Friday, June 10, 1994

富而後工

歐陽修寫《梅聖俞詩集序》,推出了後來膾炙人口的「窮而後工」的理論。他說世上的人認為詩人大都是貧窮的,但這不是因為「詩之能窮人」,而是因為「窮者而後工也」。

他的理由是,一個詩人因為窮,就「多喜自放於山顛水涯之外,見蟲、魚、草、木、風、雲、鳥、獸之狀類,往往探其奇怪,內有憂思感憤之鬱積……而寫人情之難言,蓋愈窮則愈工。」

我認為歐陽前輩這套理論,似是而非,大有問題。「詩」是可以窮人的——任何沒有市場價值的玩意,從事者不顧一切地專心投入,怎會有不窮之理?而假若作品有市場價值,有天分與興趣的投入者既可過癮,又可賺錢,怎會不精益求精?又或說,以市值論英雄,其作品豈不是失去了藝術價值,不可取也?這也不對。雖然有些作品過於商業化而缺少了藝術性,但好的藝術可以價值連城。

「窮而後工」的大錯,是與史實不符。在歷史上,窮的藝術高手不是沒有,但整體而言,藝術的興盛,是毫無例外地與經濟繁榮掛鉤的。

先以中國為例吧。魏晉、唐宋、明代、清初是中國人民生活得較好的時代,而同時也是中國的藝術人材輩出的時代。但在不幸的太平天國、悲慘的文化大革命時期,藝術大家則乏善足陳矣。

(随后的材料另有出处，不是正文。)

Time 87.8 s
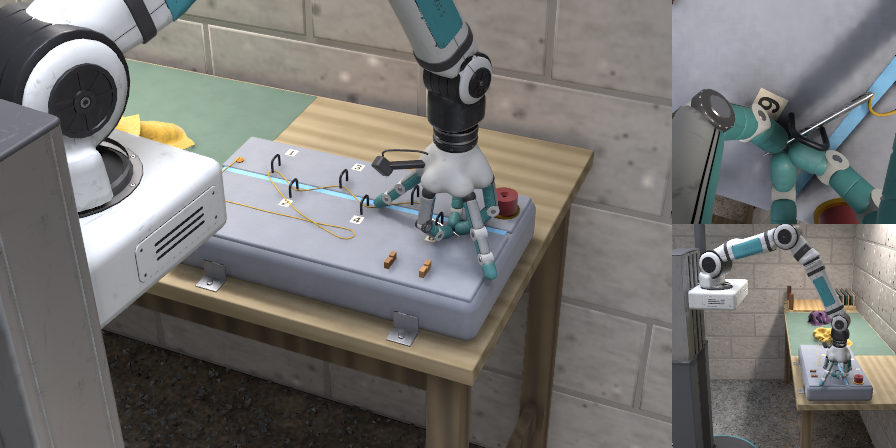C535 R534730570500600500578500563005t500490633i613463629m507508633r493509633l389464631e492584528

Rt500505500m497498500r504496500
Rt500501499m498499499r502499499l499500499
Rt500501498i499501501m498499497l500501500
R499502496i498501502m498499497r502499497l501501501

要說詩人嗎?李白對酒當歌,「天子呼來不上船」,而且「千金散盡還復來」,實在比一般老百姓富有得多了。李後主長於宮中,不用說了;李清照「淒淒慘慘慼慼」,「人比黃花瘦」,但「莫道不銷魂」,倒是宋代的一位大收藏家。蘇東坡被貶惠州,聽來慘不堪言,但還有人力、物力去重建惠州的西湖。諸如此類的例子不勝枚舉。唐宋八大家之中——連歐陽修自己在內——有哪一位不是生活得比一般老百姓好得多的?

寫得出「朱門酒肉臭,路有凍死骨」那樣擲地有聲之詩句的杜甫先生,在後人的心目中實在窮得可憐。「萬里悲秋常作客,百年多病獨登台;艱難苦恨繁霜鬢,潦倒新停濁酒杯。」這應該是杜老甫的無「病」呻吟吧。他當過官,而任何在今天到過成都杜甫草堂的人,會意識到,如果昔日的草堂有今天十分之一的規模,其主人也算是富有了。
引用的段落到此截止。